IBM Cloud Docs
IAM and Activity Tracker or IBM Cloud Logs actions by API method for Container Registry

IAM and Activity Tracker or IBM Cloud Logs actions by API method for Container Registry

When you use IBM Cloud® Container Registry through the command line or console, the service calls application programming interface (API) methods to complete your requests.

As of 28 March 2024, the IBM Cloud Activity Tracker service is deprecated and will no longer be supported as of 30 March 2025. Customers will need to migrate to IBM Cloud Logs before 30 March 2025. During the migration period, customers can use IBM Cloud Activity Tracker along with IBM Cloud Logs.

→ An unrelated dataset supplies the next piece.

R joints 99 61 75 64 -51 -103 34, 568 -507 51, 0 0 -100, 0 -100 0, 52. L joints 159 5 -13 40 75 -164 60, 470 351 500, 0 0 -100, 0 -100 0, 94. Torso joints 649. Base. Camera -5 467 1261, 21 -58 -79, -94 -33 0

Activity tracking events are the same for both services. For more information about migrating from IBM Cloud Activity Tracker to IBM Cloud Logs and running the services in parallel, see migration planning.

You might need certain permissions to call these API methods, and you can track the requests that you make with an IBM Cloud Activity Tracker or IBM Cloud Logs instance.

Review the following Cloud Identity and Access Management (IAM) actions and IBM Cloud Activity Tracker or IBM Cloud Logs events that correspond to each API method in Container Registry.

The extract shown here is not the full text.